Гай Юлий Орловский
Ричард Длинные Руки — принц — консорт
Бог, которого можно понять, уже не Бог.
Сомерсет Моэм
Граф Меркель вошел с крайней почтительностью и предельной осторожностью, словно нес на подносе большую горку сырых куриных яиц, выложенных пирамидой.
Гигантский воротник растопырился в обе стороны, как жабры рассерженного игуанодона, я почти услышал злое шипение.
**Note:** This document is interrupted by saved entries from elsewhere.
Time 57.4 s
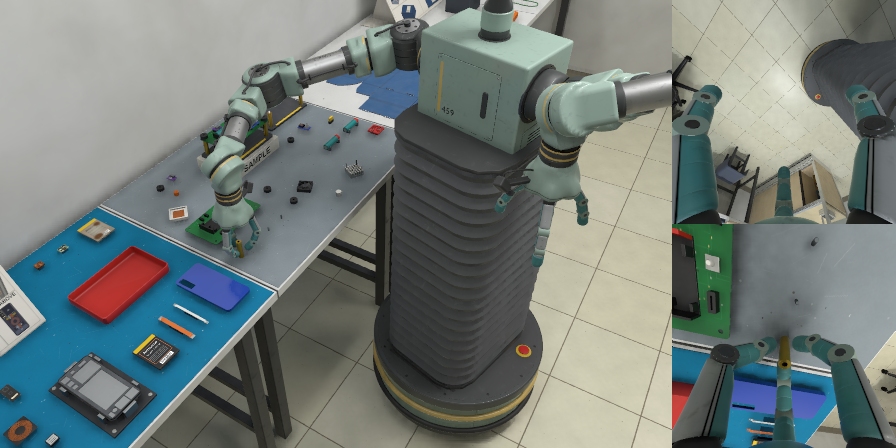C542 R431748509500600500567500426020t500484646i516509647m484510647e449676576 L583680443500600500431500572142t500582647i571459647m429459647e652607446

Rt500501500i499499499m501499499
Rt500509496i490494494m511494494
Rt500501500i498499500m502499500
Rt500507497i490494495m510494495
Красноголубой костюм первого советника королевы расшит золотом и украшен различными бляхами, на груди толстая золотая цепь, вся в рубинах, а держит она с важностью тяжелый диск, изображающий то ли луну, то ли солнце.
— Граф, — произнес я, не дожидаясь, пока он остановится и поклонится, а то в самом деле гора сырых яиц посыплется на идеально чистый пол, а тут и без них скользко.
— Ваше высочество…
— Что у вас, граф? — поинтересовался я.
Он шагнул и вместо поклона, пусть даже церемоннейшего, станцевал нечто с подскоками и размахиванием шляпой во все стороны и сметанием пыли с выставленного вперед сапога.
— Ваше высочество…
— Впечатляет, — признался я. — Уже заметил, в Мезине весьма причудливые ритуалы.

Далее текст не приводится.